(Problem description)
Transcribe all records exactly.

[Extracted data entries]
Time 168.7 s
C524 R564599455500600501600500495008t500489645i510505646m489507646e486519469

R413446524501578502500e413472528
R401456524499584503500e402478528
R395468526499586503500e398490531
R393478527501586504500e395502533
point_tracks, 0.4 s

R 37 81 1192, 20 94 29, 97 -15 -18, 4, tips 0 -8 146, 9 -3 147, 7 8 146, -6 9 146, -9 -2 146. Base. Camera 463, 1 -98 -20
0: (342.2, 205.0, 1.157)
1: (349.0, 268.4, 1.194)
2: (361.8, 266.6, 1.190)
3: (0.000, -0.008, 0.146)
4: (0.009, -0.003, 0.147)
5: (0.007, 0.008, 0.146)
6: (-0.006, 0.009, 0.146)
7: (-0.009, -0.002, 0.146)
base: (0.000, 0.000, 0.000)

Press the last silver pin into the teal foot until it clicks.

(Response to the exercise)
Time 168.7 s
C524 R564599455500600501600500495008t500489645i510505646m489507646e486519469

R413446524501578502500e413472528
R401456524499584503500e402478528
R395468526499586503500e398490531
R393478527501586504500e395502533
point_tracks, 0.4 s

R 37 81 1192, 20 94 29, 97 -15 -18, 4, tips 0 -8 146, 9 -3 147, 7 8 146, -6 9 146, -9 -2 146. Base. Camera 463, 1 -98 -20
0: (342.2, 205.0, 1.157)
1: (349.0, 268.4, 1.194)
2: (361.8, 266.6, 1.190)
3: (0.000, -0.008, 0.146)
4: (0.009, -0.003, 0.147)
5: (0.007, 0.008, 0.146)
6: (-0.006, 0.009, 0.146)
7: (-0.009, -0.002, 0.146)
base: (0.000, 0.000, 0.000)

Press the last silver pin into the teal foot until it clicks.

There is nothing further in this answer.